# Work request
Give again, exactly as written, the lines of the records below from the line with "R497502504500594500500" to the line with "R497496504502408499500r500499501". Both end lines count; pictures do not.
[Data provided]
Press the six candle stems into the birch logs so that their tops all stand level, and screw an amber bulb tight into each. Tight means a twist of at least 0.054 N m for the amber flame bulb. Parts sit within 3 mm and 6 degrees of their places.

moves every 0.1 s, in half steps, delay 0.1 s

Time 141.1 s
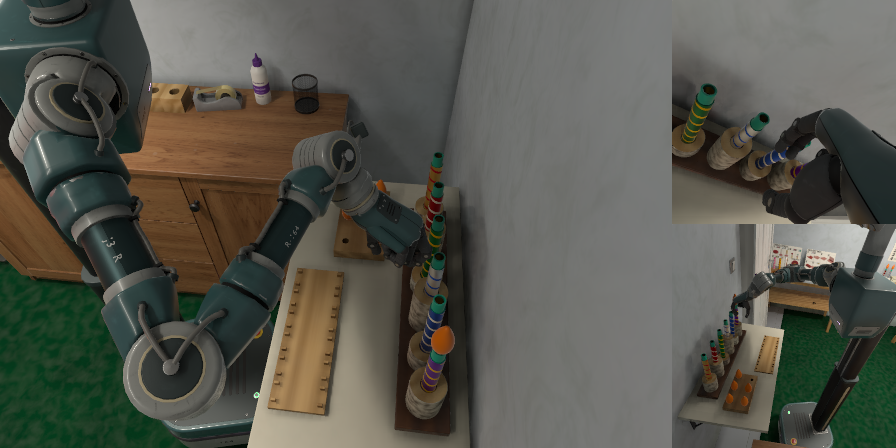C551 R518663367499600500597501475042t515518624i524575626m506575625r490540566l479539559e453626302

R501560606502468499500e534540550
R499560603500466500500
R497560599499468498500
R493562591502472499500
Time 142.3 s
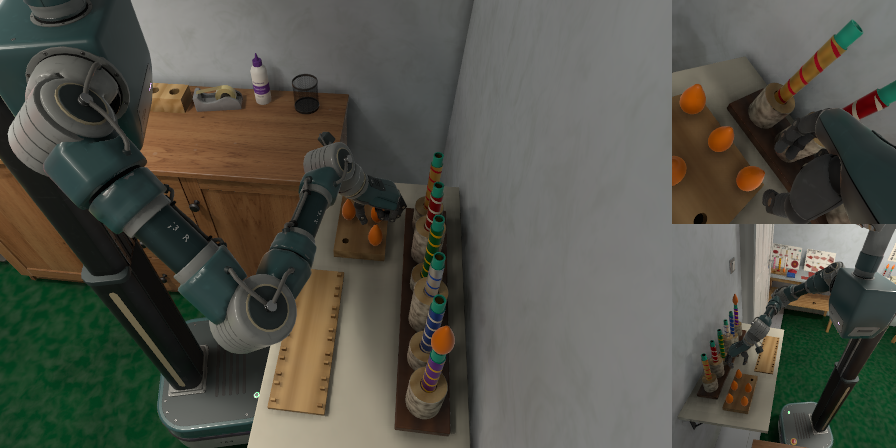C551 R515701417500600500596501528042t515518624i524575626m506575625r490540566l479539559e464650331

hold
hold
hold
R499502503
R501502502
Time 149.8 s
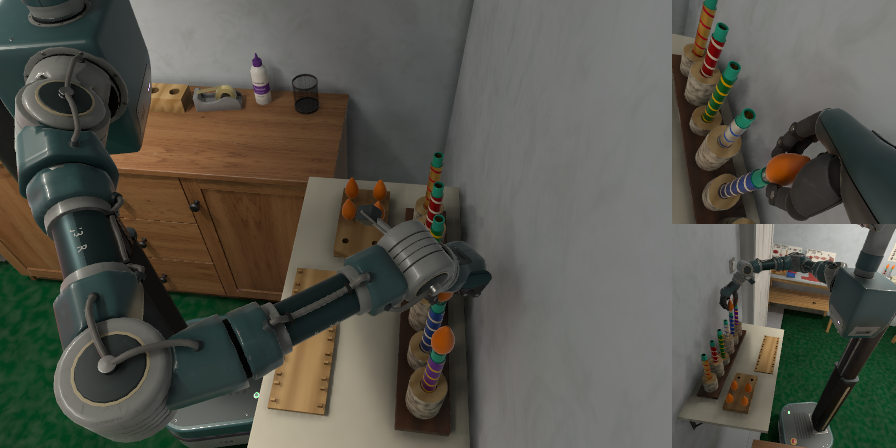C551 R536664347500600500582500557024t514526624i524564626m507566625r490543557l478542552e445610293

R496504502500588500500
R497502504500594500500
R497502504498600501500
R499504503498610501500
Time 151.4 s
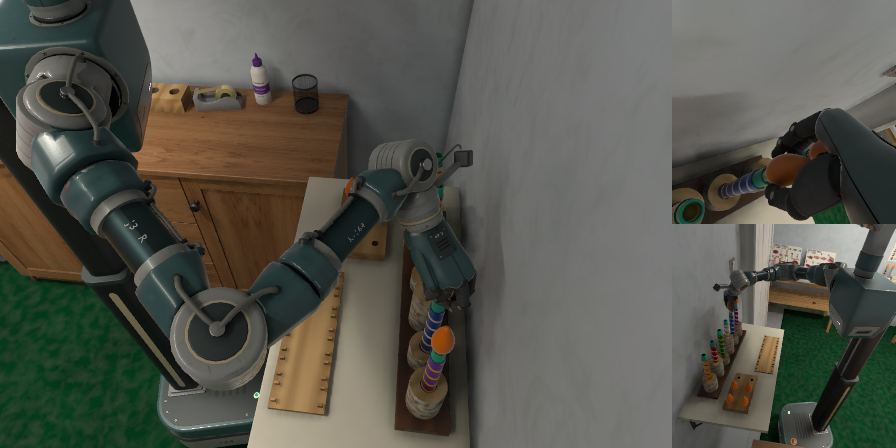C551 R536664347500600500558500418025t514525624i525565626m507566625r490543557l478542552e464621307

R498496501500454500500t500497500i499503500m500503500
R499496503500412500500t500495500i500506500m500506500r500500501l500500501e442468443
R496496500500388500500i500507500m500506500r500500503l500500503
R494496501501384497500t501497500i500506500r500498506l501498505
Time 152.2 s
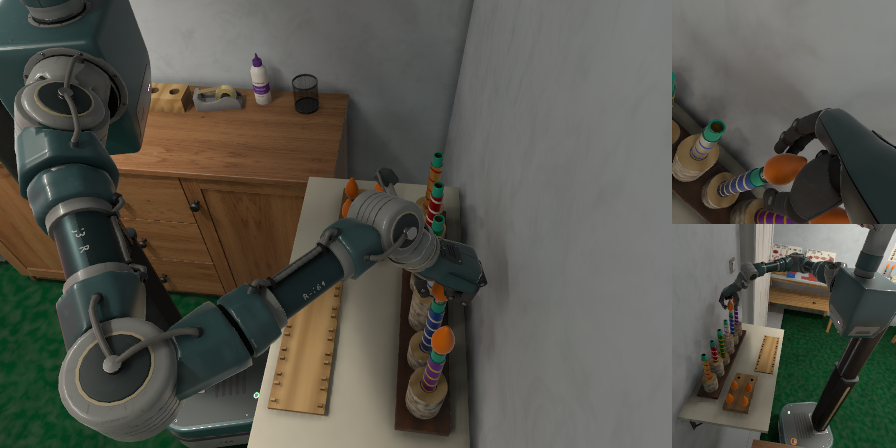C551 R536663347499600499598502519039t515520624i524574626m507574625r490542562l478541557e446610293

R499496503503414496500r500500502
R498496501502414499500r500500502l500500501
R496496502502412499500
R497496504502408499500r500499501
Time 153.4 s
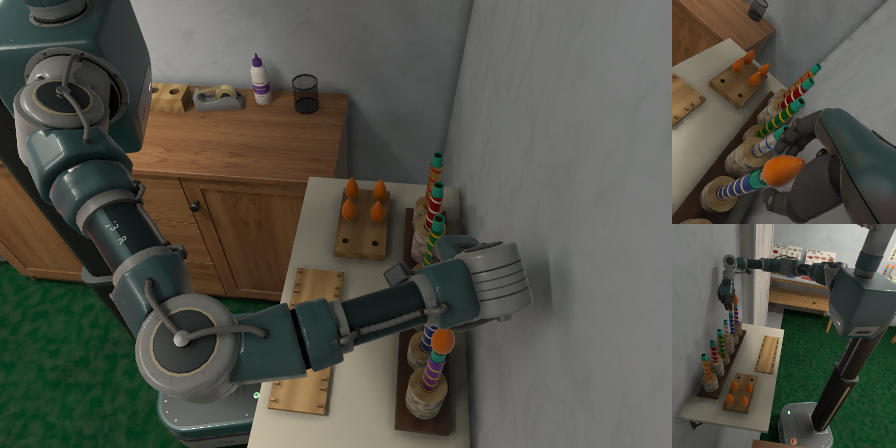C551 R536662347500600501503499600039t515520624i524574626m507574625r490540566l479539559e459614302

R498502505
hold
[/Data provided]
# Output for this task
R497502504500594500500
R497502504498600501500
R499504503498610501500
Time 151.4 s
C551 R536664347500600500558500418025t514525624i525565626m507566625r490543557l478542552e464621307

R498496501500454500500t500497500i499503500m500503500
R499496503500412500500t500495500i500506500m500506500r500500501l500500501e442468443
R496496500500388500500i500507500m500506500r500500503l500500503
R494496501501384497500t501497500i500506500r500498506l501498505
Time 152.2 s
C551 R536663347499600499598502519039t515520624i524574626m507574625r490542562l478541557e446610293

R499496503503414496500r500500502
R498496501502414499500r500500502l500500501
R496496502502412499500
R497496504502408499500r500499501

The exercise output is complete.